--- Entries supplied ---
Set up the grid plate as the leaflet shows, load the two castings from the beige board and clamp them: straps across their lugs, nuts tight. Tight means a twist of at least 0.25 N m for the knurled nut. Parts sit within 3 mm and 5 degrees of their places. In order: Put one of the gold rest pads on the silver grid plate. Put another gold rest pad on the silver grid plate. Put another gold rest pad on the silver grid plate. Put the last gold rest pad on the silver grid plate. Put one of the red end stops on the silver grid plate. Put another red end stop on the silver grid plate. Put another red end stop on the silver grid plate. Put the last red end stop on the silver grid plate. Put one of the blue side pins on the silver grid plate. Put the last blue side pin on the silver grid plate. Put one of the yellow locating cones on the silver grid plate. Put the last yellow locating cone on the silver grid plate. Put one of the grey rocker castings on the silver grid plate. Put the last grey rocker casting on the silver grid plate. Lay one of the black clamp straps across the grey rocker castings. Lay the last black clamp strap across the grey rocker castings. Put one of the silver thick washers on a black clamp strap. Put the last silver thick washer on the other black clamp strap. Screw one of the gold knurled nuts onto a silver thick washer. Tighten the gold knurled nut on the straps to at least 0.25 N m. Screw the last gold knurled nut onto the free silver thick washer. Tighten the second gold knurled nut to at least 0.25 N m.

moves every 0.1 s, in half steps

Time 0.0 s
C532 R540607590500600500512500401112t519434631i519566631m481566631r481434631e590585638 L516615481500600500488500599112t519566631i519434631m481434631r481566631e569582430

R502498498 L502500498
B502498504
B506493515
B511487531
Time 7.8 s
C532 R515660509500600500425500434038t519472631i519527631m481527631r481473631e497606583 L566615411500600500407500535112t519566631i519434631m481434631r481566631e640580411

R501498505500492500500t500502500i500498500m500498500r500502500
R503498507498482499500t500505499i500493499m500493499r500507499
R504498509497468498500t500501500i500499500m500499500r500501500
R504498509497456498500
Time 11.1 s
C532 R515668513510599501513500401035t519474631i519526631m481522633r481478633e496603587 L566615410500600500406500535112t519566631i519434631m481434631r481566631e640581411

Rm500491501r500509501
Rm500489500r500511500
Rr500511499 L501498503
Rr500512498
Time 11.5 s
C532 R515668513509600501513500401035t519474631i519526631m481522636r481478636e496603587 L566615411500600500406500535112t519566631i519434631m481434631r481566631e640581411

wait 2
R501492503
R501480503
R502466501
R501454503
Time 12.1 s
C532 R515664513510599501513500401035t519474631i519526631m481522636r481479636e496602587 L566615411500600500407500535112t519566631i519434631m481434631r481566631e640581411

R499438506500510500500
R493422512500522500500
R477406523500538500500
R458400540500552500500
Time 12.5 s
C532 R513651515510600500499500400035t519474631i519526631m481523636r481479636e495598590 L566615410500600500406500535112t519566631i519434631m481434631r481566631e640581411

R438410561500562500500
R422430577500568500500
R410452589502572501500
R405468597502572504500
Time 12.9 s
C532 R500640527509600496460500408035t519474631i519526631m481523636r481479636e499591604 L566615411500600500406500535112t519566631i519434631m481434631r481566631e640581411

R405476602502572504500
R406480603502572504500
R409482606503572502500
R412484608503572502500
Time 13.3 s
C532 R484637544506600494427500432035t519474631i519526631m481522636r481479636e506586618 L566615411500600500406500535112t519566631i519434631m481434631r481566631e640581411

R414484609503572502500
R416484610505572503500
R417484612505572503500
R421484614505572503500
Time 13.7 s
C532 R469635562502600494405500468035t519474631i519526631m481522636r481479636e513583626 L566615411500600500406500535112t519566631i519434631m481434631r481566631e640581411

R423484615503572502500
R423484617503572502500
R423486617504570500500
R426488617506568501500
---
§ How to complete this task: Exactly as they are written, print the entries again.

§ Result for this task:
Set up the grid plate as the leaflet shows, load the two castings from the beige board and clamp them: straps across their lugs, nuts tight. Tight means a twist of at least 0.25 N m for the knurled nut. Parts sit within 3 mm and 5 degrees of their places. In order: Put one of the gold rest pads on the silver grid plate. Put another gold rest pad on the silver grid plate. Put another gold rest pad on the silver grid plate. Put the last gold rest pad on the silver grid plate. Put one of the red end stops on the silver grid plate. Put another red end stop on the silver grid plate. Put another red end stop on the silver grid plate. Put the last red end stop on the silver grid plate. Put one of the blue side pins on the silver grid plate. Put the last blue side pin on the silver grid plate. Put one of the yellow locating cones on the silver grid plate. Put the last yellow locating cone on the silver grid plate. Put one of the grey rocker castings on the silver grid plate. Put the last grey rocker casting on the silver grid plate. Lay one of the black clamp straps across the grey rocker castings. Lay the last black clamp strap across the grey rocker castings. Put one of the silver thick washers on a black clamp strap. Put the last silver thick washer on the other black clamp strap. Screw one of the gold knurled nuts onto a silver thick washer. Tighten the gold knurled nut on the straps to at least 0.25 N m. Screw the last gold knurled nut onto the free silver thick washer. Tighten the second gold knurled nut to at least 0.25 N m.

moves every 0.1 s, in half steps

Time 0.0 s
C532 R540607590500600500512500401112t519434631i519566631m481566631r481434631e590585638 L516615481500600500488500599112t519566631i519434631m481434631r481566631e569582430

R502498498 L502500498
B502498504
B506493515
B511487531
Time 7.8 s
C532 R515660509500600500425500434038t519472631i519527631m481527631r481473631e497606583 L566615411500600500407500535112t519566631i519434631m481434631r481566631e640580411

R501498505500492500500t500502500i500498500m500498500r500502500
R503498507498482499500t500505499i500493499m500493499r500507499
R504498509497468498500t500501500i500499500m500499500r500501500
R504498509497456498500
Time 11.1 s
C532 R515668513510599501513500401035t519474631i519526631m481522633r481478633e496603587 L566615410500600500406500535112t519566631i519434631m481434631r481566631e640581411

Rm500491501r500509501
Rm500489500r500511500
Rr500511499 L501498503
Rr500512498
Time 11.5 s
C532 R515668513509600501513500401035t519474631i519526631m481522636r481478636e496603587 L566615411500600500406500535112t519566631i519434631m481434631r481566631e640581411

wait 2
R501492503
R501480503
R502466501
R501454503
Time 12.1 s
C532 R515664513510599501513500401035t519474631i519526631m481522636r481479636e496602587 L566615411500600500407500535112t519566631i519434631m481434631r481566631e640581411

R499438506500510500500
R493422512500522500500
R477406523500538500500
R458400540500552500500
Time 12.5 s
C532 R513651515510600500499500400035t519474631i519526631m481523636r481479636e495598590 L566615410500600500406500535112t519566631i519434631m481434631r481566631e640581411

R438410561500562500500
R422430577500568500500
R410452589502572501500
R405468597502572504500
Time 12.9 s
C532 R500640527509600496460500408035t519474631i519526631m481523636r481479636e499591604 L566615411500600500406500535112t519566631i519434631m481434631r481566631e640581411

R405476602502572504500
R406480603502572504500
R409482606503572502500
R412484608503572502500
Time 13.3 s
C532 R484637544506600494427500432035t519474631i519526631m481522636r481479636e506586618 L566615411500600500406500535112t519566631i519434631m481434631r481566631e640581411

R414484609503572502500
R416484610505572503500
R417484612505572503500
R421484614505572503500
Time 13.7 s
C532 R469635562502600494405500468035t519474631i519526631m481522636r481479636e513583626 L566615411500600500406500535112t519566631i519434631m481434631r481566631e640581411

R423484615503572502500
R423484617503572502500
R423486617504570500500
R426488617506568501500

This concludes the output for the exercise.